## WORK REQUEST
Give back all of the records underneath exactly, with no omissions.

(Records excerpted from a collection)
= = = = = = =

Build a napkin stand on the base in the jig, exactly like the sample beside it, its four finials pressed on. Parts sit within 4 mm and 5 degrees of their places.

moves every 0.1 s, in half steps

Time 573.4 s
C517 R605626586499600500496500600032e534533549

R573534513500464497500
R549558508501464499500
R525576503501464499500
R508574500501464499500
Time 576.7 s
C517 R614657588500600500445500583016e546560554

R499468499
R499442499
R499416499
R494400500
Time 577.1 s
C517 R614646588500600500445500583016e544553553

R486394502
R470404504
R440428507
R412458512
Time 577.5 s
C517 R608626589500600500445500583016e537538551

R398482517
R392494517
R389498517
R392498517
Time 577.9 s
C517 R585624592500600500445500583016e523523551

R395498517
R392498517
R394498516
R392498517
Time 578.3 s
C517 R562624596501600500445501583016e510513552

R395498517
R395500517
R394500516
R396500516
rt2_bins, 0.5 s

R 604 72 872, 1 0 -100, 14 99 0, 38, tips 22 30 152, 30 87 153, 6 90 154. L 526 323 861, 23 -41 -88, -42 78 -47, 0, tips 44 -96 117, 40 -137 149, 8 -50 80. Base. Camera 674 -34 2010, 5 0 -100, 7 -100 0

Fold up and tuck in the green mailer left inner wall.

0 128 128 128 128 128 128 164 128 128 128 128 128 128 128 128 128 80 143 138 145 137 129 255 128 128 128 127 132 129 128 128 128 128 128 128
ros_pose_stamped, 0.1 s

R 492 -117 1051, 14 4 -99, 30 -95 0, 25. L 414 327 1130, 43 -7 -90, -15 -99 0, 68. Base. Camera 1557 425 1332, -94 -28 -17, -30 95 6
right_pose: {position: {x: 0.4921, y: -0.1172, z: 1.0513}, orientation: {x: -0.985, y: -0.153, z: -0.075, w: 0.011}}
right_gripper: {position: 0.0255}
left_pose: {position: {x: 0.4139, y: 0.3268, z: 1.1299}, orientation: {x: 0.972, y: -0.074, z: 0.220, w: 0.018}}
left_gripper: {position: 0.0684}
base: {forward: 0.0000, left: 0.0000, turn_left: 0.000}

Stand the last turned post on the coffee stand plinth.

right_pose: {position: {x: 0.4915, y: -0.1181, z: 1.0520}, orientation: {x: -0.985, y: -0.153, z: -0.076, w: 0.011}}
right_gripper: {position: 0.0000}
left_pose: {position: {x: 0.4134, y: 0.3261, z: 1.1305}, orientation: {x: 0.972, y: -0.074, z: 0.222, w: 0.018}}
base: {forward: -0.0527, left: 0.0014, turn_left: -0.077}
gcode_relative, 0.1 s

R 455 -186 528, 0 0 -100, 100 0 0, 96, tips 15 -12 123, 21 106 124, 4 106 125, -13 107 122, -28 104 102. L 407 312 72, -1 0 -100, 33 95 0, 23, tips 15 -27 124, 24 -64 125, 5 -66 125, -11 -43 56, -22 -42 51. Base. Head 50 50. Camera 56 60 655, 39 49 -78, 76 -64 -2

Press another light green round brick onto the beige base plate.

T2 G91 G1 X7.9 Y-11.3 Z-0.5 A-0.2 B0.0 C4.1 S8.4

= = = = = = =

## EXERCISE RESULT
Build a napkin stand on the base in the jig, exactly like the sample beside it, its four finials pressed on. Parts sit within 4 mm and 5 degrees of their places.

moves every 0.1 s, in half steps

Time 573.4 s
C517 R605626586499600500496500600032e534533549

R573534513500464497500
R549558508501464499500
R525576503501464499500
R508574500501464499500
Time 576.7 s
C517 R614657588500600500445500583016e546560554

R499468499
R499442499
R499416499
R494400500
Time 577.1 s
C517 R614646588500600500445500583016e544553553

R486394502
R470404504
R440428507
R412458512
Time 577.5 s
C517 R608626589500600500445500583016e537538551

R398482517
R392494517
R389498517
R392498517
Time 577.9 s
C517 R585624592500600500445500583016e523523551

R395498517
R392498517
R394498516
R392498517
Time 578.3 s
C517 R562624596501600500445501583016e510513552

R395498517
R395500517
R394500516
R396500516
rt2_bins, 0.5 s

R 604 72 872, 1 0 -100, 14 99 0, 38, tips 22 30 152, 30 87 153, 6 90 154. L 526 323 861, 23 -41 -88, -42 78 -47, 0, tips 44 -96 117, 40 -137 149, 8 -50 80. Base. Camera 674 -34 2010, 5 0 -100, 7 -100 0

Fold up and tuck in the green mailer left inner wall.

0 128 128 128 128 128 128 164 128 128 128 128 128 128 128 128 128 80 143 138 145 137 129 255 128 128 128 127 132 129 128 128 128 128 128 128
ros_pose_stamped, 0.1 s

R 492 -117 1051, 14 4 -99, 30 -95 0, 25. L 414 327 1130, 43 -7 -90, -15 -99 0, 68. Base. Camera 1557 425 1332, -94 -28 -17, -30 95 6
right_pose: {position: {x: 0.4921, y: -0.1172, z: 1.0513}, orientation: {x: -0.985, y: -0.153, z: -0.075, w: 0.011}}
right_gripper: {position: 0.0255}
left_pose: {position: {x: 0.4139, y: 0.3268, z: 1.1299}, orientation: {x: 0.972, y: -0.074, z: 0.220, w: 0.018}}
left_gripper: {position: 0.0684}
base: {forward: 0.0000, left: 0.0000, turn_left: 0.000}

Stand the last turned post on the coffee stand plinth.

right_pose: {position: {x: 0.4915, y: -0.1181, z: 1.0520}, orientation: {x: -0.985, y: -0.153, z: -0.076, w: 0.011}}
right_gripper: {position: 0.0000}
left_pose: {position: {x: 0.4134, y: 0.3261, z: 1.1305}, orientation: {x: 0.972, y: -0.074, z: 0.222, w: 0.018}}
base: {forward: -0.0527, left: 0.0014, turn_left: -0.077}
gcode_relative, 0.1 s

R 455 -186 528, 0 0 -100, 100 0 0, 96, tips 15 -12 123, 21 106 124, 4 106 125, -13 107 122, -28 104 102. L 407 312 72, -1 0 -100, 33 95 0, 23, tips 15 -27 124, 24 -64 125, 5 -66 125, -11 -43 56, -22 -42 51. Base. Head 50 50. Camera 56 60 655, 39 49 -78, 76 -64 -2

Press another light green round brick onto the beige base plate.

T2 G91 G1 X7.9 Y-11.3 Z-0.5 A-0.2 B0.0 C4.1 S8.4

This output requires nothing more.